TabReD: Analyzing Pitfalls and Filling the Gaps in Tabular Deep Learning Benchmarks

TL;DR

This work analyzes existing tabular benchmarks and introduces TabReD -- a collection of eight industry-grade tabular datasets that reassess a large number of tabular ML models and techniques on TabReD and demonstrates that evaluation on time-based data splits leads to different methods ranking, compared to evaluation on random splits, which are common in current benchmarks.

Abstract

Advances in machine learning research drive progress in real-world applications. To ensure this progress, it is important to understand the potential pitfalls on the way from a novel method's success on academic benchmarks to its practical deployment. In this work, we analyze existing tabular benchmarks and find two common characteristics of tabular data in typical industrial applications that are underrepresented in the datasets usually used for evaluation in the literature.
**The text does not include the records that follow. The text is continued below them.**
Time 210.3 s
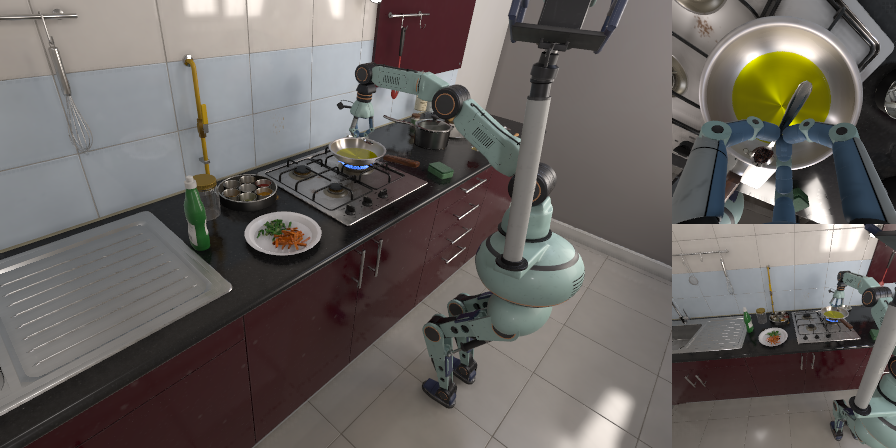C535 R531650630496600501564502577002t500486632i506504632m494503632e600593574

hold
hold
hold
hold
First, in real-world deployment scenarios, distribution of data often changes over time. To account for this distribution drift, time-based train/test splits should be used in evaluation. However, popular tabular datasets often lack timestamp metadata to enable such evaluation. Second, a considerable portion of datasets in production settings stem from extensive data acquisition and feature engineering pipelines. This can have an impact on the absolute and relative number of predictive, uninformative, and correlated features compared to academic datasets. In this work, we aim to understand how recent research advances in tabular deep learning transfer to these underrepresented conditions. To this end, we introduce TabReD -- a collection of eight industry-grade tabular datasets. We reassess a large number of tabular ML models and techniques on TabReD. We demonstrate that evaluation on time-based data splits leads to different methods ranking, compared to evaluation on random splits, which are common in current benchmarks. Furthermore, simple MLP-like architectures and GBDT show the best results on the TabReD datasets, while other methods are less effective in the new setting.
Paper Structure (25 sections, 4 figures, 5 tables)

This paper contains 25 sections, 4 figures, 5 tables.

Figures (4)

  • Figure 1: Comparison of tabular DL algorithmic improvements on TabReD and on a popular benchmark. We plot average relative percentage improvement over the MLP baseline on both benchmarks. Ensembling and Numerical Embeddings successfully transfer to TabReD. However, success of retrieval-based models and improved training methods does not translate to the proposed setting.
  • Figure 2: Comparison of performance on out-of-time and random in-domain test sets. The first row contains regression datasets, the metric is RMSE (lower is better). The second row contains binary classification datasets, the metric is AUC-ROC (higher is better). We can see the change in relative ranks and performance difference in addition to the overall performance drop. In particular, XGBoost lead decreases when comparing performance on task-appropriate time-shifted test sets.
  • Figure 3: Relationship between distribution shift and performance on a subset of TabReD datasets. We use std in ensemble of MLP predictions as a proxy for the distribution shift. On the right side, we show errors (MAE for regression and error rate for binary classification)
  • Figure 4: Feature correlations and importance via mutual information with target. On the left are datasets from tabr, on the right are TabReD datasets. Datasets on the right are clearly more complex in terms of number of features and their correlation and importance patterns. The only comparably complex dataset on the left is Microsoft.